Each subject consumed 2 capsules (1 g each) containing either spirulina (Algae AC; Serres, Greece) or placebo (egg protein) 3 times daily for 4 weeks. The basic composition of 100 g of dry spirulina is reported as: 63.3% protein, 7.1% lipid, and 15.2% carbohydrate, 101 mg of vitamin C, 15 mg of vitamin E, 0.13 mg of selenium, 43.6% palmitic acid, 17.2% linoleic acid, and 21.7% γ-linolenic acid of total fatty acids. Subjects ran on a treadmill at an intensity corresponding to 70%-75% of their VO_2max for 2 hours, and then at 95% VO_2max to exhaustion. Exercise performance and respiratory quotient during exercise were measured after placebo and spirulina supplementation. Blood samples were drawn before, immediately after, and at 1, 24, and 48 hours after exercise. Reduced glutathione (GSH), oxidized glutathione (GSSG), GSH/GSSG, thiobarbituric acid-reactive substances (TBARS), protein carbonyls, catalase activity, and total antioxidant capacity (TAC) were determined. The second exercise trial was performed 1 day after the end of the supplementation period. A 2-week washout period occurred between the second and the third exercise trials to avoid possible carryover effects. After the washout period, the subjects ran through a third and fourth exercise trial. Fat and carbohydrate oxidation rates were calculated indirectly by monitoring the rate of O₂ consumption and CO₂ production. The distribution of all dependent variables was examined by the Shapiro-Wilk test and was found not significantly different from normal. Data from the first and the third trials were analyzed through two-way (trial x time) ANOVA (ANalysis Of VAriance) with repeated measures on time. Data from the second and the fourth trials were analyzed through two-way (group x time) ANOVA with repeated measures on time. Carbohydrate and lipid oxidation rates during the 2-h run and aerobic performance at the second and fourth exercise trials were examined by paired t-test. Statistical significance was considered P<0.05. No adverse effects were reported after spirulina supplementation.
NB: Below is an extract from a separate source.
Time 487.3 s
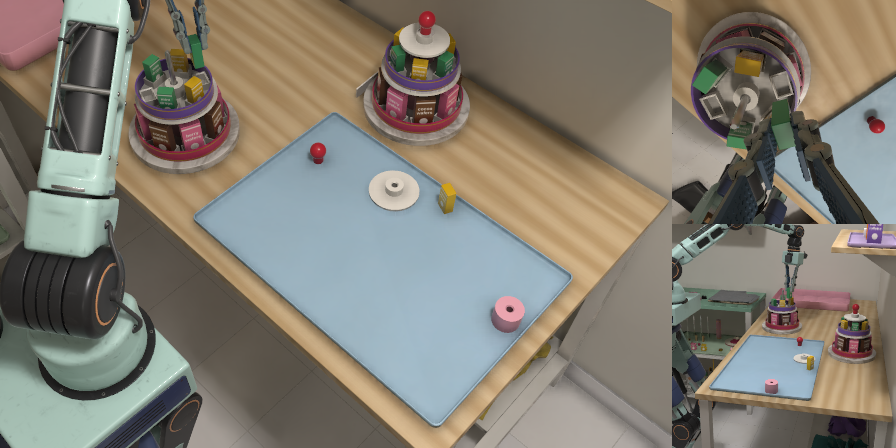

The average exercise intensity during the 2-h sub-maximal run for the placebo and spirulina trials was 70.6 ± 2.4% and 71.0 ± 1.9% of VO_2max, respectively (P>0.05). Time to fatigue after the 2-h run was significantly higher after spirulina supplementation (2.05 ± 0.68 compared to 2.70 ± 0.79 min for the placebo and spirulina groups, respectively; P=0.048). Supplementation of spirulina significantly decreased the carbohydrate oxidation rate by 10.3% (P=0.008) and increased the fat oxidation rate (P=0.003) by 10.9% during the 2-h run compared with the placebo trial. There was a significant main effect of time (P<0.001), with creatine kinase activity increasing 24 and 48-h after exercise in both groups. A significant main effect of group (P=0.049) was noted with GSH level being higher after the spirulina supplementation at rest and 24-h after exercise. There was a significant group x time interaction (P=0.007), with TBARS levels increasing after exercise after placebo, but not after spirulina supplementation, possibly due to the higher levels of GSH in the spirulina-supplemented individuals. There was a significant main effect of time (P<0.001), with protein carbonyls levels, catalase activity, and TAC increasing immediately after and 1-h after exercise in both groups.

The results showed that spirulina supplementation for 4 weeks induced a significant increase in exercise performance, fat oxidation, and glutathione concentration, as well as attenuated exercise-induced increases in lipid peroxidation, indicating that increased levels of fat oxidation and GSH may contribute to enhanced exercise performance. The authors conclude that more research is needed to elucidate the mechanisms behind the apparent ergogenic effect of spirulina, particularly on mitochondrial function and β-oxidation in conjunction with inflammation and oxidative stress. The authors neglect to mention that a main mechanism of action may be the blue polypeptide, phycocyanin.